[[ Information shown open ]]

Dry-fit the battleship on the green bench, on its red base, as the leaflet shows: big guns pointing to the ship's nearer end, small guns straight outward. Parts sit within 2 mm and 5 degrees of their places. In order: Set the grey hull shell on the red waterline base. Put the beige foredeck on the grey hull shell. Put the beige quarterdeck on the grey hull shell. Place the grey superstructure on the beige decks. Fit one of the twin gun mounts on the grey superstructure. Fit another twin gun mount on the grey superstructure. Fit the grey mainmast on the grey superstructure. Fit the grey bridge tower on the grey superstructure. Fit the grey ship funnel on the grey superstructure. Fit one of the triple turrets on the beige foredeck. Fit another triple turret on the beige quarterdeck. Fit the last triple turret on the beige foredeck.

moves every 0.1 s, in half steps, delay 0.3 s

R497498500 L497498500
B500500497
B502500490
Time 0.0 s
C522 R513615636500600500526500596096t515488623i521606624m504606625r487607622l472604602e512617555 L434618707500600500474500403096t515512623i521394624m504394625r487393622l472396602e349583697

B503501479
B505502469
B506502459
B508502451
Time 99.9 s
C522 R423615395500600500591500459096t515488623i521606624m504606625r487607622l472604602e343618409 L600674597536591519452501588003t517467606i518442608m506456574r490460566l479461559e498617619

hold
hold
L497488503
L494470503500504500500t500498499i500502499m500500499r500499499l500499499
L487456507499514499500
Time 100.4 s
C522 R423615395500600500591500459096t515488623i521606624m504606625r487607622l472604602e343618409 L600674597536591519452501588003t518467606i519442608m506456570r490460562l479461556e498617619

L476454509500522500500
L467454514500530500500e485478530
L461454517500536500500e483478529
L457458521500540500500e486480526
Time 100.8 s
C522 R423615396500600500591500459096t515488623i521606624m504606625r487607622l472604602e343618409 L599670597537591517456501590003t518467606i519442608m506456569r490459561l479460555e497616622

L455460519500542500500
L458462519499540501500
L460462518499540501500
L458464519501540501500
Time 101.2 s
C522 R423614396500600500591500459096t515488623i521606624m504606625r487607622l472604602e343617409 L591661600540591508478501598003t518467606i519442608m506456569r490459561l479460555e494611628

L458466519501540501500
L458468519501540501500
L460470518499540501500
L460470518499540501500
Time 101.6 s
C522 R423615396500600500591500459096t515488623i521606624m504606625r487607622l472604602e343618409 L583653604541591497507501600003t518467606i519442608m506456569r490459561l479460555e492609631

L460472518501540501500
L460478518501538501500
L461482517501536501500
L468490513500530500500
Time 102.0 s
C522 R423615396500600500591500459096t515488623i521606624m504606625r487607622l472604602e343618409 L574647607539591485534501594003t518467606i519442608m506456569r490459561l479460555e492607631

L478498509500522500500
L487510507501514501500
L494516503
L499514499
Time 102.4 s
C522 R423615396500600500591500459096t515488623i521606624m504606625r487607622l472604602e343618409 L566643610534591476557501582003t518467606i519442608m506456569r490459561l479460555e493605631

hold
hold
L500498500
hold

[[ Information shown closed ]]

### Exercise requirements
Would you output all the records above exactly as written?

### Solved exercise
Dry-fit the battleship on the green bench, on its red base, as the leaflet shows: big guns pointing to the ship's nearer end, small guns straight outward. Parts sit within 2 mm and 5 degrees of their places. In order: Set the grey hull shell on the red waterline base. Put the beige foredeck on the grey hull shell. Put the beige quarterdeck on the grey hull shell. Place the grey superstructure on the beige decks. Fit one of the twin gun mounts on the grey superstructure. Fit another twin gun mount on the grey superstructure. Fit the grey mainmast on the grey superstructure. Fit the grey bridge tower on the grey superstructure. Fit the grey ship funnel on the grey superstructure. Fit one of the triple turrets on the beige foredeck. Fit another triple turret on the beige quarterdeck. Fit the last triple turret on the beige foredeck.

moves every 0.1 s, in half steps, delay 0.3 s

R497498500 L497498500
B500500497
B502500490
Time 0.0 s
C522 R513615636500600500526500596096t515488623i521606624m504606625r487607622l472604602e512617555 L434618707500600500474500403096t515512623i521394624m504394625r487393622l472396602e349583697

B503501479
B505502469
B506502459
B508502451
Time 99.9 s
C522 R423615395500600500591500459096t515488623i521606624m504606625r487607622l472604602e343618409 L600674597536591519452501588003t517467606i518442608m506456574r490460566l479461559e498617619

hold
hold
L497488503
L494470503500504500500t500498499i500502499m500500499r500499499l500499499
L487456507499514499500
Time 100.4 s
C522 R423615395500600500591500459096t515488623i521606624m504606625r487607622l472604602e343618409 L600674597536591519452501588003t518467606i519442608m506456570r490460562l479461556e498617619

L476454509500522500500
L467454514500530500500e485478530
L461454517500536500500e483478529
L457458521500540500500e486480526
Time 100.8 s
C522 R423615396500600500591500459096t515488623i521606624m504606625r487607622l472604602e343618409 L599670597537591517456501590003t518467606i519442608m506456569r490459561l479460555e497616622

L455460519500542500500
L458462519499540501500
L460462518499540501500
L458464519501540501500
Time 101.2 s
C522 R423614396500600500591500459096t515488623i521606624m504606625r487607622l472604602e343617409 L591661600540591508478501598003t518467606i519442608m506456569r490459561l479460555e494611628

L458466519501540501500
L458468519501540501500
L460470518499540501500
L460470518499540501500
Time 101.6 s
C522 R423615396500600500591500459096t515488623i521606624m504606625r487607622l472604602e343618409 L583653604541591497507501600003t518467606i519442608m506456569r490459561l479460555e492609631

L460472518501540501500
L460478518501538501500
L461482517501536501500
L468490513500530500500
Time 102.0 s
C522 R423615396500600500591500459096t515488623i521606624m504606625r487607622l472604602e343618409 L574647607539591485534501594003t518467606i519442608m506456569r490459561l479460555e492607631

L478498509500522500500
L487510507501514501500
L494516503
L499514499
Time 102.4 s
C522 R423615396500600500591500459096t515488623i521606624m504606625r487607622l472604602e343618409 L566643610534591476557501582003t518467606i519442608m506456569r490459561l479460555e493605631

hold
hold
L500498500
hold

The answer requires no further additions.